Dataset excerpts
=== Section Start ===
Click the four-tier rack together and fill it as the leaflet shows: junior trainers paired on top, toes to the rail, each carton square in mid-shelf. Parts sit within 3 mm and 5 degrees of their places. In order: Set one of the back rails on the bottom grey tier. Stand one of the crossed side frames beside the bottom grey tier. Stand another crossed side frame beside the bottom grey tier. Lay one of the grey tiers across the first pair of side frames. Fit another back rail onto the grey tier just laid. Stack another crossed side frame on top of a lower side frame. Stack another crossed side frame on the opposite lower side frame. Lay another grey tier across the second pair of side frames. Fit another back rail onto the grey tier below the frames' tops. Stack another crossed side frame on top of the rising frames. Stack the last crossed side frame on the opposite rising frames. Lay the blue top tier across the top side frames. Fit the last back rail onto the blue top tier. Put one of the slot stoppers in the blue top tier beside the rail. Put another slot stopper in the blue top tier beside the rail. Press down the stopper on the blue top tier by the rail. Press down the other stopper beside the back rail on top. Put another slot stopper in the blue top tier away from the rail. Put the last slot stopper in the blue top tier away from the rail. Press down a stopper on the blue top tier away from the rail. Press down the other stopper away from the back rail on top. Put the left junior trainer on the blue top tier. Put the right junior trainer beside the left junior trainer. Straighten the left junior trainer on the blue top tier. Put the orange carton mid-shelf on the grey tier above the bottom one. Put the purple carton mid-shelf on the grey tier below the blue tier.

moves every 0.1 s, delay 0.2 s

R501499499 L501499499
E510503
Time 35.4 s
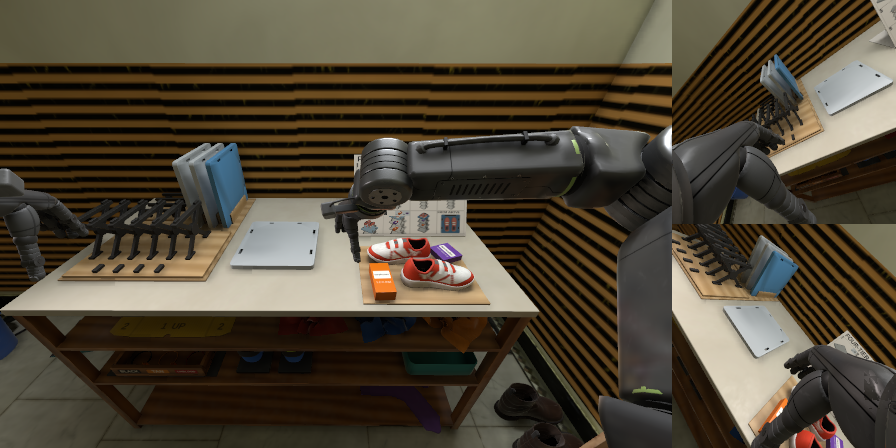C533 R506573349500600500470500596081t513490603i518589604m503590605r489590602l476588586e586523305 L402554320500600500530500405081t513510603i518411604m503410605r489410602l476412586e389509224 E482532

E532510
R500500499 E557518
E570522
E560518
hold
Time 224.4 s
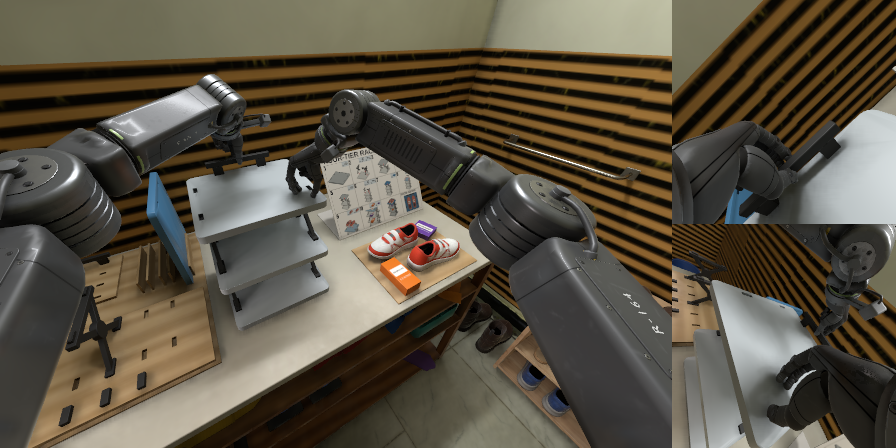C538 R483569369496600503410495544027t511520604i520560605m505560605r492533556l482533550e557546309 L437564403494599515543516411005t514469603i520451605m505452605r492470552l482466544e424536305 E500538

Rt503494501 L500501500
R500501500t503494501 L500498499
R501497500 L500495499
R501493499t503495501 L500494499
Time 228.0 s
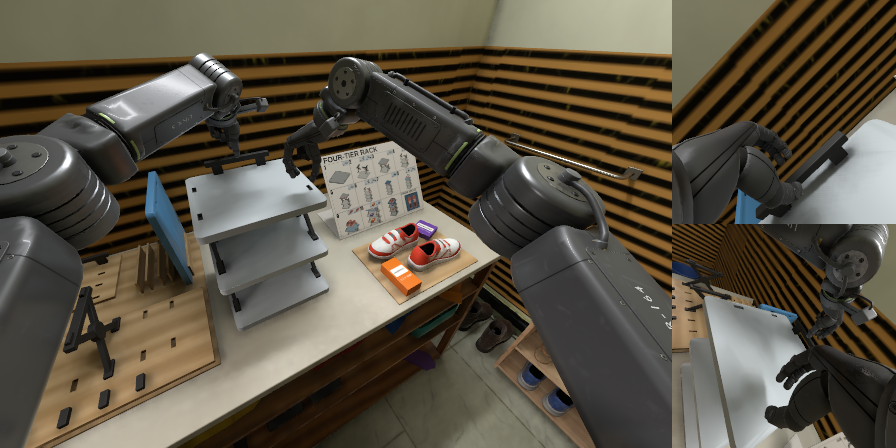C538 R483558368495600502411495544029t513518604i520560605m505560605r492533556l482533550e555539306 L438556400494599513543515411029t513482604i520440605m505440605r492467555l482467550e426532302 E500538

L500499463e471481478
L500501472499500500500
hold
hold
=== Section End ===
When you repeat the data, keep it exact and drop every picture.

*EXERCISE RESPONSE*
Click the four-tier rack together and fill it as the leaflet shows: junior trainers paired on top, toes to the rail, each carton square in mid-shelf. Parts sit within 3 mm and 5 degrees of their places. In order: Set one of the back rails on the bottom grey tier. Stand one of the crossed side frames beside the bottom grey tier. Stand another crossed side frame beside the bottom grey tier. Lay one of the grey tiers across the first pair of side frames. Fit another back rail onto the grey tier just laid. Stack another crossed side frame on top of a lower side frame. Stack another crossed side frame on the opposite lower side frame. Lay another grey tier across the second pair of side frames. Fit another back rail onto the grey tier below the frames' tops. Stack another crossed side frame on top of the rising frames. Stack the last crossed side frame on the opposite rising frames. Lay the blue top tier across the top side frames. Fit the last back rail onto the blue top tier. Put one of the slot stoppers in the blue top tier beside the rail. Put another slot stopper in the blue top tier beside the rail. Press down the stopper on the blue top tier by the rail. Press down the other stopper beside the back rail on top. Put another slot stopper in the blue top tier away from the rail. Put the last slot stopper in the blue top tier away from the rail. Press down a stopper on the blue top tier away from the rail. Press down the other stopper away from the back rail on top. Put the left junior trainer on the blue top tier. Put the right junior trainer beside the left junior trainer. Straighten the left junior trainer on the blue top tier. Put the orange carton mid-shelf on the grey tier above the bottom one. Put the purple carton mid-shelf on the grey tier below the blue tier.

moves every 0.1 s, delay 0.2 s

R501499499 L501499499
E510503
Time 35.4 s
C533 R506573349500600500470500596081t513490603i518589604m503590605r489590602l476588586e586523305 L402554320500600500530500405081t513510603i518411604m503410605r489410602l476412586e389509224 E482532

E532510
R500500499 E557518
E570522
E560518
hold
Time 224.4 s
C538 R483569369496600503410495544027t511520604i520560605m505560605r492533556l482533550e557546309 L437564403494599515543516411005t514469603i520451605m505452605r492470552l482466544e424536305 E500538

Rt503494501 L500501500
R500501500t503494501 L500498499
R501497500 L500495499
R501493499t503495501 L500494499
Time 228.0 s
C538 R483558368495600502411495544029t513518604i520560605m505560605r492533556l482533550e555539306 L438556400494599513543515411029t513482604i520440605m505440605r492467555l482467550e426532302 E500538

L500499463e471481478
L500501472499500500500
hold
hold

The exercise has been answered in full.